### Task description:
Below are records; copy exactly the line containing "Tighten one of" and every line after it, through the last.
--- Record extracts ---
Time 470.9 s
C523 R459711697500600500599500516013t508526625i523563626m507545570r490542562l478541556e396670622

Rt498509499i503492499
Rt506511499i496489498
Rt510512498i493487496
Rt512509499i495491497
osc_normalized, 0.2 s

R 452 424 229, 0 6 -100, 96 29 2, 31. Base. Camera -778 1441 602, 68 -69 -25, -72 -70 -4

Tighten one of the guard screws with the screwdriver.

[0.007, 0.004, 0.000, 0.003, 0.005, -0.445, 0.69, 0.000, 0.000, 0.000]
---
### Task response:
Tighten one of the guard screws with the screwdriver.

[0.007, 0.004, 0.000, 0.003, 0.005, -0.445, 0.69, 0.000, 0.000, 0.000]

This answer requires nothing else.